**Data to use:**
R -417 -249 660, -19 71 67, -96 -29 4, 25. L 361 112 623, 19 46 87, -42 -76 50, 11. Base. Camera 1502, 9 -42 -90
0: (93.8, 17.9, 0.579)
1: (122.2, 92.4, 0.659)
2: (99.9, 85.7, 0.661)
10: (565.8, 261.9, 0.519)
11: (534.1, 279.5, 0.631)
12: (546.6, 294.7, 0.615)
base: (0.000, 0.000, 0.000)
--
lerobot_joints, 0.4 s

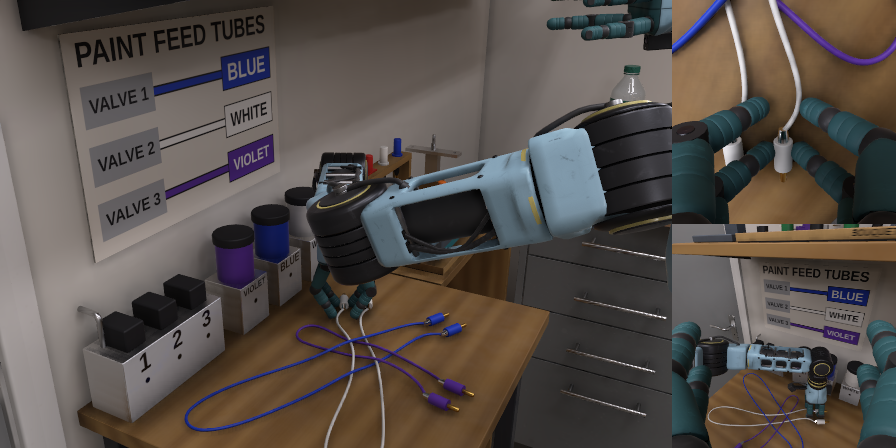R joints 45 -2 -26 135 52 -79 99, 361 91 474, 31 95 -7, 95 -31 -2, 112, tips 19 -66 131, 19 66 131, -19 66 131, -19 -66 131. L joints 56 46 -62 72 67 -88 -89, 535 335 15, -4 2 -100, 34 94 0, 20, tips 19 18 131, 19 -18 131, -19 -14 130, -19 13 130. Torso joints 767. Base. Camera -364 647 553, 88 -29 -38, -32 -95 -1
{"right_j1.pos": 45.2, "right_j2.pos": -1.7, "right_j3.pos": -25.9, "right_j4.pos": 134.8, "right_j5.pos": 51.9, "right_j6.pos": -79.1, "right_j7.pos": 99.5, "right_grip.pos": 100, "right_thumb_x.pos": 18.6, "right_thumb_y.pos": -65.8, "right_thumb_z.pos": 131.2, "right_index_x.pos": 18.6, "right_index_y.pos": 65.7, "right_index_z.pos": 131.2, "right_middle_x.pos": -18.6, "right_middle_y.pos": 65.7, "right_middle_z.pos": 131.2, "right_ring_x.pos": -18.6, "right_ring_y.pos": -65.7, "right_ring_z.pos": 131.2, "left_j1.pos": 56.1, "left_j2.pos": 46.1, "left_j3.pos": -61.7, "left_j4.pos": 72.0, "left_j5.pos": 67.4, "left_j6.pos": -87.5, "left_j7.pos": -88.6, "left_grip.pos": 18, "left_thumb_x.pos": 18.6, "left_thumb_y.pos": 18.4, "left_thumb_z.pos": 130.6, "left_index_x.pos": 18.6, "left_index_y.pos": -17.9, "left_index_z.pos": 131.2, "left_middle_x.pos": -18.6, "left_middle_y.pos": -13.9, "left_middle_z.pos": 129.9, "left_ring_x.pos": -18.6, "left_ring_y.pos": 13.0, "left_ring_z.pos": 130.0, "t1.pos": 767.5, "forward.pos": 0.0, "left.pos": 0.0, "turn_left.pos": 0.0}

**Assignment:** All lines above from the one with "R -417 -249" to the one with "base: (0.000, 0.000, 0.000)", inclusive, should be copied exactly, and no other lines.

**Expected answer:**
R -417 -249 660, -19 71 67, -96 -29 4, 25. L 361 112 623, 19 46 87, -42 -76 50, 11. Base. Camera 1502, 9 -42 -90
0: (93.8, 17.9, 0.579)
1: (122.2, 92.4, 0.659)
2: (99.9, 85.7, 0.661)
10: (565.8, 261.9, 0.519)
11: (534.1, 279.5, 0.631)
12: (546.6, 294.7, 0.615)
base: (0.000, 0.000, 0.000)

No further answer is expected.